20. Ráma replied:—It is an entity of Divine intelligence, and is situated in the subjective soul of God in that form. It is neither a vacuous nullity, nor an unreal entity.
21. Vasishtha said:—If it be so, O mighty armed Ráma, that the three worlds are Divine intelligence only; then tell me why bodies formed of pure intelligence (as those of the gods and angels), and those having the intelligent soul in them (as those of human beings), are subject to their birth and death.[5]
22. Ráma said:—If then there has been no creation at all at any time from the beginning; then tell me sir, whence has this fallacy of the existence of the world come to be in vogue.
23. Vasishtha replied:—The inexistence of cause and effect, proves the nullity of being and not being (i.e. its annihilation also); all this that is thought of to exist, is the thought and thinking of the divine soul, which is the triputi or triple entity of thinker, thinking and the thought together. (i.e. The soul is both the subjective and objective, as also their connecting predicate by itself).
24. Ráma rejoined:—The thinking soul thinks about the implements and the acts, as the looker looks on the objects of his sight; but how can the divine looker be the dull spectacle (and the object the same with the subject); unless you maintain that the objective fuel burns the subjective fire (which is impossible).

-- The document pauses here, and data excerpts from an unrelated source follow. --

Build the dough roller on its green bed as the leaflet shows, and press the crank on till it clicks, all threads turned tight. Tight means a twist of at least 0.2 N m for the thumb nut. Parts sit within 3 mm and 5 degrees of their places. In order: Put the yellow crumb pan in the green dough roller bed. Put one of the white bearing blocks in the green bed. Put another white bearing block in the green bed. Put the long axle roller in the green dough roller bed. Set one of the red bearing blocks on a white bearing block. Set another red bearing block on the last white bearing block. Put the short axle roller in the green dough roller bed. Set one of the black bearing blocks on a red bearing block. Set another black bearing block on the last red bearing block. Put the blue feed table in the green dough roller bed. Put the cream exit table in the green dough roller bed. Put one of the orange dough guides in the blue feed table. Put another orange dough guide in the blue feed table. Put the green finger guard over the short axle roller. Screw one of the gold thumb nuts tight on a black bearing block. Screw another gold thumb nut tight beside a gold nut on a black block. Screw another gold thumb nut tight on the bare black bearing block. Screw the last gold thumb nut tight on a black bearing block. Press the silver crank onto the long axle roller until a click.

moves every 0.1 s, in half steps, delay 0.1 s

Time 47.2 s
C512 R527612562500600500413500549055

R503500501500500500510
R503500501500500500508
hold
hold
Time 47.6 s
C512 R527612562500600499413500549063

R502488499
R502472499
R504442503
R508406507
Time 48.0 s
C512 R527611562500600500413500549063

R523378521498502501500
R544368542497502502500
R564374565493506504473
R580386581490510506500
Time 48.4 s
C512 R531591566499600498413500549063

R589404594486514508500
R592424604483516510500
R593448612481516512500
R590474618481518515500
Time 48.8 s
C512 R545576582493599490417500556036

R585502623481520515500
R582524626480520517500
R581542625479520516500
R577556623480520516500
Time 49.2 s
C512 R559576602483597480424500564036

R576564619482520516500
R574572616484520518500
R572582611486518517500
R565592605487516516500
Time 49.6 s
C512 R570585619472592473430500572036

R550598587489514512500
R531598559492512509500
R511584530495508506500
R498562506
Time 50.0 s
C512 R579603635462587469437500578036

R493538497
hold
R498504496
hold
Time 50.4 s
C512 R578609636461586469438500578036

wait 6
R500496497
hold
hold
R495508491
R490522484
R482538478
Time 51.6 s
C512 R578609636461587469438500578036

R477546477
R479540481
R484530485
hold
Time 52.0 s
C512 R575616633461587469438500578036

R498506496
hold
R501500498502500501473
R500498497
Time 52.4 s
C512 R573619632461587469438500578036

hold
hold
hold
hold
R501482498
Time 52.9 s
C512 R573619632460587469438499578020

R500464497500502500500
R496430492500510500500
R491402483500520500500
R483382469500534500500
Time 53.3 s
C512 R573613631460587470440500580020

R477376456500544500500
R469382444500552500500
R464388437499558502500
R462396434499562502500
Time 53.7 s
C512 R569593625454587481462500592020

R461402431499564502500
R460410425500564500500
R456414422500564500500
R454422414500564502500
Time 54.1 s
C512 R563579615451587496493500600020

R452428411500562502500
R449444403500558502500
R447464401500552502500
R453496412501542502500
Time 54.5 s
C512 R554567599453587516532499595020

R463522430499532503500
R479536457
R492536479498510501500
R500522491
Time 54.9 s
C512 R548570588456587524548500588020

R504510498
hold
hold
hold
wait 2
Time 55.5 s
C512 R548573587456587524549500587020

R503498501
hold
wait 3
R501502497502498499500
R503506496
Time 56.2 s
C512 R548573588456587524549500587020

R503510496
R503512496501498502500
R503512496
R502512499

25. Vasishtha replied:—The viewer is not transformed to the view, owing to impossibility of the existence of an objective view; it is the all seeing soul, that shows itself as one solid plenum in itself.
26. Ráma rejoined:—The soul is the pure intellect only, and is without its beginning and end; it thinks only on its eternal and formless thoughts; how then can it present the form and appearance of the visible world.[6]
27. Vasishtha replied:—The thinkables being all causeless of themselves, have none of them any cause whatsoever; and it is the privation of the thinkables, that bespeaks the liberation of the intellect. (The production of the thinkables, is as impossible as the birth of the offspring of a Barren woman. Gloss).
28. Ráma rejoined:—If it is so, then say how and whence have we the thought of our conception of ourselves; and our knowledge of the world, and our sense of motion and the like; (as they are suggested to us by our common sense, and the universal testimony of all people).
29. Vasishtha replied—The impossibility of cause, precludes the possibility of any production; how and whence could the thinkables proceed, when all is quite calm and quiet everywhere, and the knowledge of creation is but an error and a delusion.